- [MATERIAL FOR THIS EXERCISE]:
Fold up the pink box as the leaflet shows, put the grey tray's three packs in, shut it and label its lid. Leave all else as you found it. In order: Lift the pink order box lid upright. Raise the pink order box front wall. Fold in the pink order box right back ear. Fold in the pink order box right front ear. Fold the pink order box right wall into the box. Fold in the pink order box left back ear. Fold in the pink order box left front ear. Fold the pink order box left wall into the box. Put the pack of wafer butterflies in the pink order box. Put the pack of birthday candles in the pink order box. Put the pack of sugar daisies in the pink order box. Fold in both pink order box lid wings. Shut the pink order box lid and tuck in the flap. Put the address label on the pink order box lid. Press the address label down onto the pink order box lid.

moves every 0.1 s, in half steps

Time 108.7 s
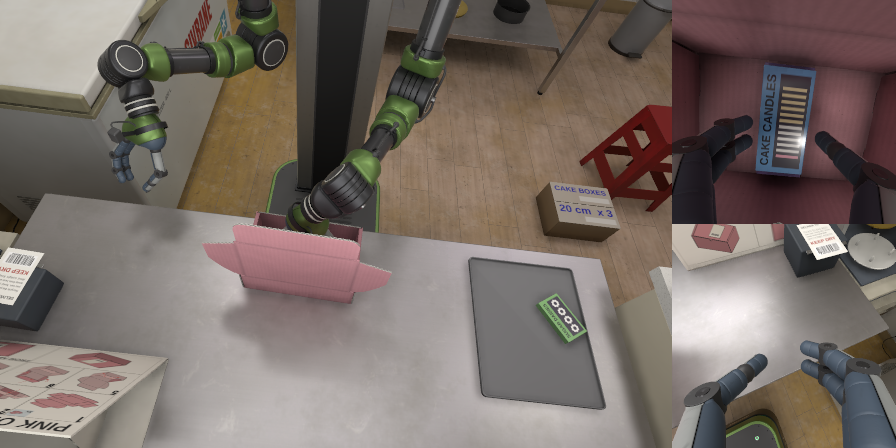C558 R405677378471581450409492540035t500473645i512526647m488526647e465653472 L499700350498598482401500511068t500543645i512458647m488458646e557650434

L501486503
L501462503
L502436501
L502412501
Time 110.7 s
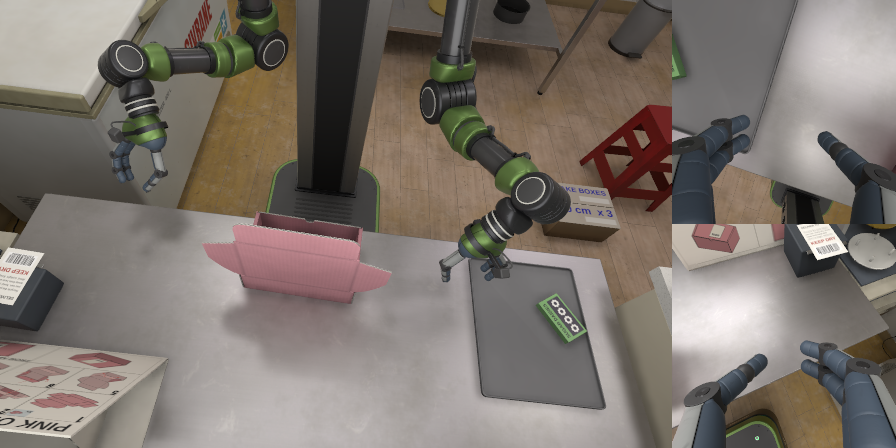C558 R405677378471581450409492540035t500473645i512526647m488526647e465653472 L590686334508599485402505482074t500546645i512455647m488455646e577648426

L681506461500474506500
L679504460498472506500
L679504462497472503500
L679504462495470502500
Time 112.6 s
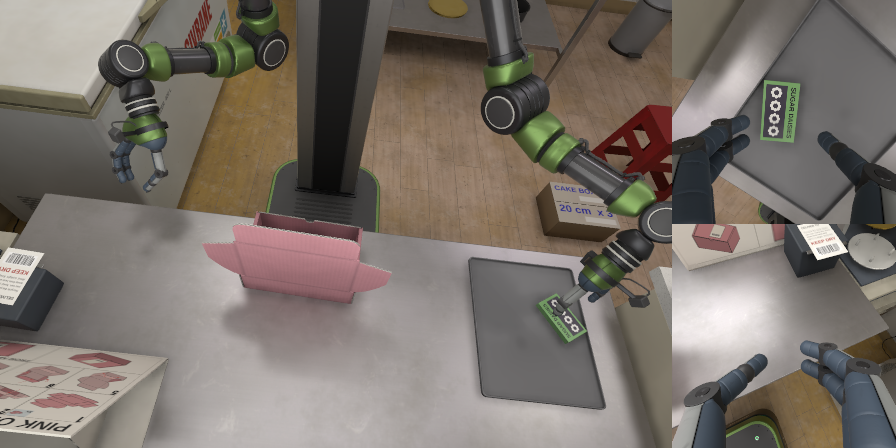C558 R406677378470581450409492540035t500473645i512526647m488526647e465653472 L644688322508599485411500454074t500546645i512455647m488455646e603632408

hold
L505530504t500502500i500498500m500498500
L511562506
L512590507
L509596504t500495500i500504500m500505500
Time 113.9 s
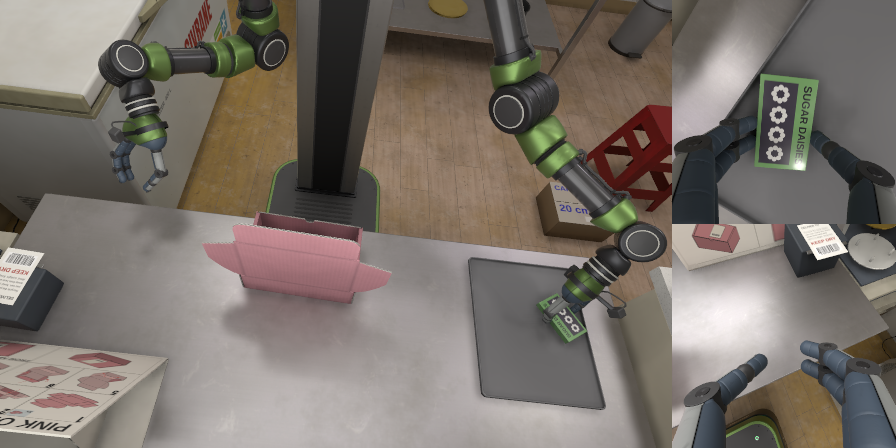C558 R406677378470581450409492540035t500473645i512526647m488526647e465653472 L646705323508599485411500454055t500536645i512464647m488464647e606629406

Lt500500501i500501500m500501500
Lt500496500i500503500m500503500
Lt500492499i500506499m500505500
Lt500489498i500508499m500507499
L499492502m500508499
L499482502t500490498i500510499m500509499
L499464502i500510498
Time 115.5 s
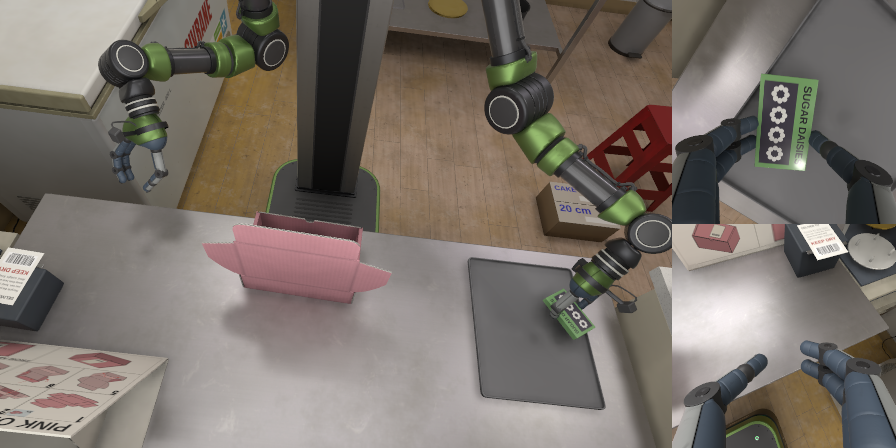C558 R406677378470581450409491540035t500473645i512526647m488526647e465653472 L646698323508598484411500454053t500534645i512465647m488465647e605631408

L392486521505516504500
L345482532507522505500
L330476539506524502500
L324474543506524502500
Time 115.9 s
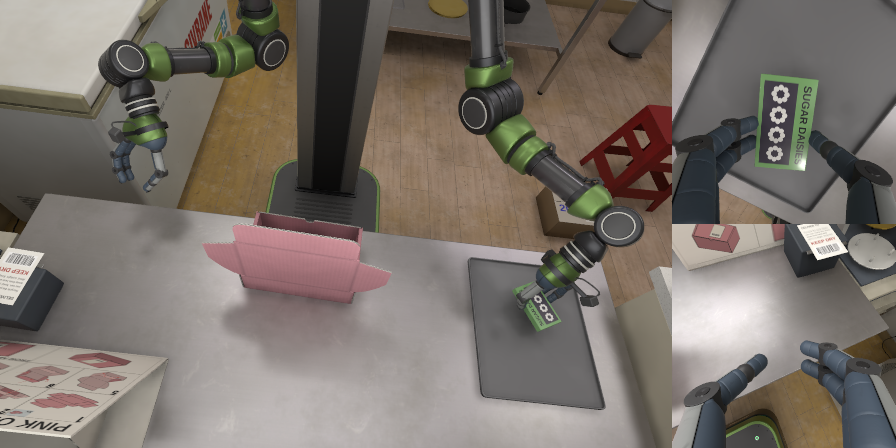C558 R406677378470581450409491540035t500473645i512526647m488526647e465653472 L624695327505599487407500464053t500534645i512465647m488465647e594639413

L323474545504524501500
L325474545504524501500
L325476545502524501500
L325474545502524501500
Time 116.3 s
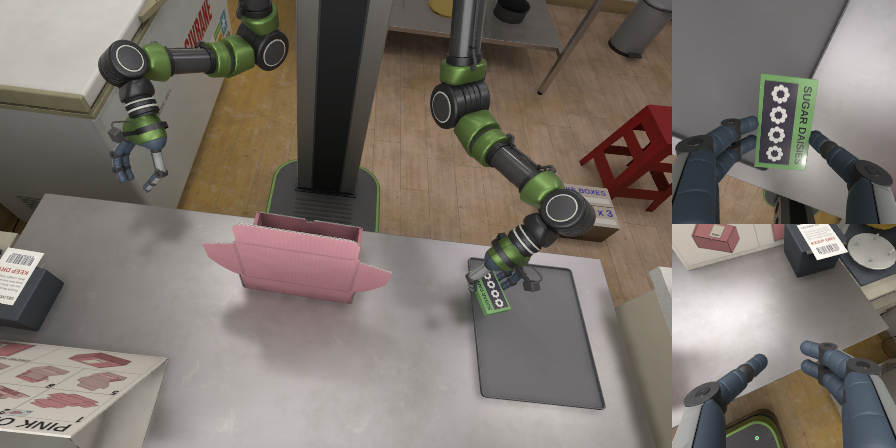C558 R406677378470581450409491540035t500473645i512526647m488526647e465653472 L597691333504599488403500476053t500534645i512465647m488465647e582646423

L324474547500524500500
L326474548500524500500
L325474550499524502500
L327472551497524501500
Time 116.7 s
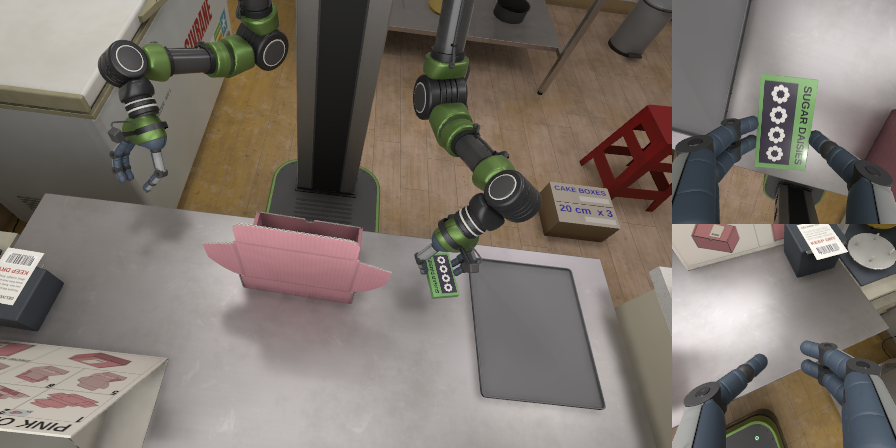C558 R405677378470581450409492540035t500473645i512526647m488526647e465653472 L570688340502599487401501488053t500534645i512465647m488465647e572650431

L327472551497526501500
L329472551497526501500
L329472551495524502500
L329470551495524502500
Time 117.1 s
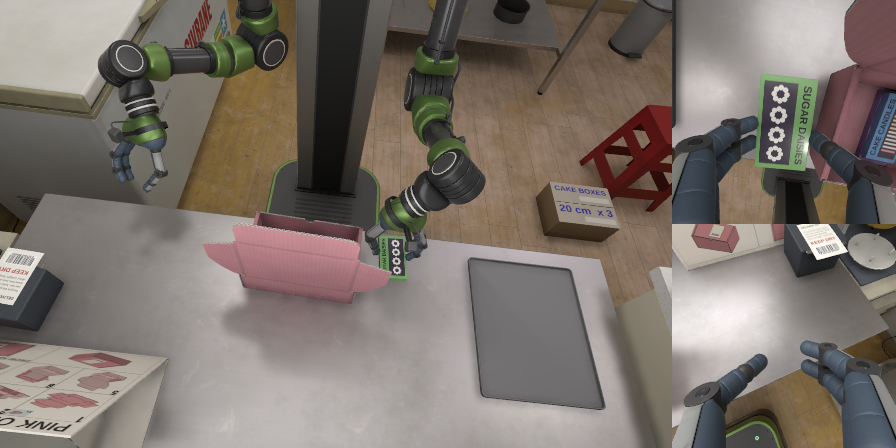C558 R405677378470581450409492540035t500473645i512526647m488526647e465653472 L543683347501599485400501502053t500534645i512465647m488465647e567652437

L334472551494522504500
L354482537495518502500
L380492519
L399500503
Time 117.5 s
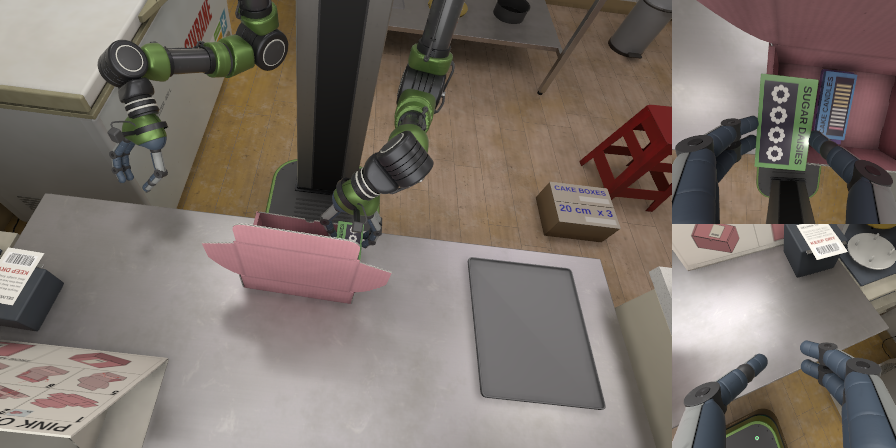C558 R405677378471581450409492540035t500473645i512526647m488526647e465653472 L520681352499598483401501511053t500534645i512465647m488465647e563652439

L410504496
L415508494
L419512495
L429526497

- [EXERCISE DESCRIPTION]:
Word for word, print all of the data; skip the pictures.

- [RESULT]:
Fold up the pink box as the leaflet shows, put the grey tray's three packs in, shut it and label its lid. Leave all else as you found it. In order: Lift the pink order box lid upright. Raise the pink order box front wall. Fold in the pink order box right back ear. Fold in the pink order box right front ear. Fold the pink order box right wall into the box. Fold in the pink order box left back ear. Fold in the pink order box left front ear. Fold the pink order box left wall into the box. Put the pack of wafer butterflies in the pink order box. Put the pack of birthday candles in the pink order box. Put the pack of sugar daisies in the pink order box. Fold in both pink order box lid wings. Shut the pink order box lid and tuck in the flap. Put the address label on the pink order box lid. Press the address label down onto the pink order box lid.

moves every 0.1 s, in half steps

Time 108.7 s
C558 R405677378471581450409492540035t500473645i512526647m488526647e465653472 L499700350498598482401500511068t500543645i512458647m488458646e557650434

L501486503
L501462503
L502436501
L502412501
Time 110.7 s
C558 R405677378471581450409492540035t500473645i512526647m488526647e465653472 L590686334508599485402505482074t500546645i512455647m488455646e577648426

L681506461500474506500
L679504460498472506500
L679504462497472503500
L679504462495470502500
Time 112.6 s
C558 R406677378470581450409492540035t500473645i512526647m488526647e465653472 L644688322508599485411500454074t500546645i512455647m488455646e603632408

hold
L505530504t500502500i500498500m500498500
L511562506
L512590507
L509596504t500495500i500504500m500505500
Time 113.9 s
C558 R406677378470581450409492540035t500473645i512526647m488526647e465653472 L646705323508599485411500454055t500536645i512464647m488464647e606629406

Lt500500501i500501500m500501500
Lt500496500i500503500m500503500
Lt500492499i500506499m500505500
Lt500489498i500508499m500507499
L499492502m500508499
L499482502t500490498i500510499m500509499
L499464502i500510498
Time 115.5 s
C558 R406677378470581450409491540035t500473645i512526647m488526647e465653472 L646698323508598484411500454053t500534645i512465647m488465647e605631408

L392486521505516504500
L345482532507522505500
L330476539506524502500
L324474543506524502500
Time 115.9 s
C558 R406677378470581450409491540035t500473645i512526647m488526647e465653472 L624695327505599487407500464053t500534645i512465647m488465647e594639413

L323474545504524501500
L325474545504524501500
L325476545502524501500
L325474545502524501500
Time 116.3 s
C558 R406677378470581450409491540035t500473645i512526647m488526647e465653472 L597691333504599488403500476053t500534645i512465647m488465647e582646423

L324474547500524500500
L326474548500524500500
L325474550499524502500
L327472551497524501500
Time 116.7 s
C558 R405677378470581450409492540035t500473645i512526647m488526647e465653472 L570688340502599487401501488053t500534645i512465647m488465647e572650431

L327472551497526501500
L329472551497526501500
L329472551495524502500
L329470551495524502500
Time 117.1 s
C558 R405677378470581450409492540035t500473645i512526647m488526647e465653472 L543683347501599485400501502053t500534645i512465647m488465647e567652437

L334472551494522504500
L354482537495518502500
L380492519
L399500503
Time 117.5 s
C558 R405677378471581450409492540035t500473645i512526647m488526647e465653472 L520681352499598483401501511053t500534645i512465647m488465647e563652439

L410504496
L415508494
L419512495
L429526497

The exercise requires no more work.